The Dynamics of Canine Social Structures

(Originally written for DogWatch, a newsletter for the general public from the Cornell University College of Veterinary Medicine)

My dog, Crisco, and I just moved into a house owned by a friend who also owns a dog, Radar. Both dogs are neutered males of about the same size and age, but Crisco is a wimp. Radar keeps trying to jump on Crisco and I keep stopping him because I don’t want him to hurt my dog. My housemate insists I’m only making things worse. Who’s right?

Watching dogs wrangle to work out a stable social can frazzle our nerves to the point we feel driven to abort the process any way we can. And nowhere do we feel more driven to do this than when our own dog seems likely to get the worst of it. Even so, it may make sense to resist that urge for several very sound canine behavioral reasons.

First,  dogs need a stable social structure to feel comfortable. And dogs establish that stable structure via ritualized behaviors designed to conserve energy and keep the peace. For example, if Radar wants to be leader he may place his front paws on Crisco’s shoulders to signal his dominance. If Crisco goes down, rolls over, exposes his abdomen, and maybe even urinates, he signals his willingness to accept a subordinate position and that ends it.

Although Crisco’s response may break his owner’s heart, consider what happens if he doesn’t go down. Under those circumstances, he and Radar most likely will fight until one dog manages to pin the other to the ground, i.e, forces him to assume that subordinate posture.

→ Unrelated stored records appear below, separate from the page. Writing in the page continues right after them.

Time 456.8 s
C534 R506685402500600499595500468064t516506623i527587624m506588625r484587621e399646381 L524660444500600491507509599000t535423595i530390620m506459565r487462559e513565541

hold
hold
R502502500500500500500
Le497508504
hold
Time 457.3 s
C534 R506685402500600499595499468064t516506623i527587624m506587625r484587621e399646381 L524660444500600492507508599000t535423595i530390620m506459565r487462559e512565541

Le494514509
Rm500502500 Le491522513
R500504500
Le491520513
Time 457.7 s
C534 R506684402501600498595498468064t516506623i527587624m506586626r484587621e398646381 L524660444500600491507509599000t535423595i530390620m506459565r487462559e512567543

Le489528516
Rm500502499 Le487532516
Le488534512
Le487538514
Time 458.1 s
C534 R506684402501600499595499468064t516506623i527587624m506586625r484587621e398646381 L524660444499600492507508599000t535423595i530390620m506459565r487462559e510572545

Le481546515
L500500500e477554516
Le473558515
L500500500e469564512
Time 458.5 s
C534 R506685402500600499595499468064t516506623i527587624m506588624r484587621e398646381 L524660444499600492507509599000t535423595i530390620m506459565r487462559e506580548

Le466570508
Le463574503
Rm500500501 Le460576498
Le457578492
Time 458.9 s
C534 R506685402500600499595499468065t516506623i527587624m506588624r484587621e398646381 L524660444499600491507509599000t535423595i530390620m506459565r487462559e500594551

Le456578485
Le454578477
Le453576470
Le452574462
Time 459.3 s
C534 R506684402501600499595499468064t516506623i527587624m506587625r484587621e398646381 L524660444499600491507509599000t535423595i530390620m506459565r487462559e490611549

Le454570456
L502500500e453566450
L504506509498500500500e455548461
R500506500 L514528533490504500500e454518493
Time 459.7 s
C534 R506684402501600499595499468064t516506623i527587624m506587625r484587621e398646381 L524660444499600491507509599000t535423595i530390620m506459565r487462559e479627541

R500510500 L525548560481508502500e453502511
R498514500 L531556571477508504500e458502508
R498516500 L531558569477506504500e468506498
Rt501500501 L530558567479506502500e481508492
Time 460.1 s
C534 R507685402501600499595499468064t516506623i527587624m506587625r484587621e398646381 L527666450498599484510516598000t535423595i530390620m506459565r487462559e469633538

Owners or other people who try to interfere with this natural and essential peace-keeping process make life more difficult for their pets on two fronts. One: they force their dogs to live in an unstable mental environment relative to each other. This creates tension and stress that may undermine the animals’ behavioral and/or physical health. Two: human interference feeds more energy into the process. While initially Crisco and Radar  were willing to circle, sniff, and otherwise exchange more subtle body language cues to communicate their status and possibly head off a fight, the awareness that someone may try to stop them may propel them immediately into the fight mode.

As if all this weren’t bad enough, people who yell at, hit, squirt, or otherwise try to break up fighting dogs also may incite their pets to put more energy into their displays than the dogs would if left alone. This occurs because canine rank-establishing and predatory behaviors occur on the same continuum, with the former being a less energetic version of the latter. If Crisco’s owner feeds a lot of sound, motion, and other stimuli into the process, she may drive two dogs engaged in  lower-energy ritualistic displays for rank into harder-mouthed predatory ones during which the animals sink their teeth into each other deeply.

Such owner input also may precipitate even more disaster if Crisco perceives his owner as his valuable possession. Under those circumstances, and wimp though he may be, he may interpret her distress as a reason to attack Radar even more fiercely to protect his owner. If she tries to pull Crisco off Radar, she stands a good chance of being bitten by her own pet who would, quite rightfully, view this as gross insubordination on her part.

So what should owners do when their dog fights with other dogs? Ideally they should stay out of it, especially if they know the dog takes a proprietary view of them. If human emotions negate doing that, one strategy involves observing the fight long enough to determine who’s getting the worst of it and yanking the loser’s hind legs out from under him. Because the dogs are fighting to determine rank, helping the winner assert his position can shorten that process.

But this often may be easier said that done for multiple reasons. A big one is that those who don’t recognize the vital role a stable social structure plays in canine well-being may see sticking up for the underdog as the only caring response to a dog fight. However once we realize what a wonderful energy-conserving, peace-keeping system those canine scuffles represent, we can respond in a manner that will enhance rather than undermine this process.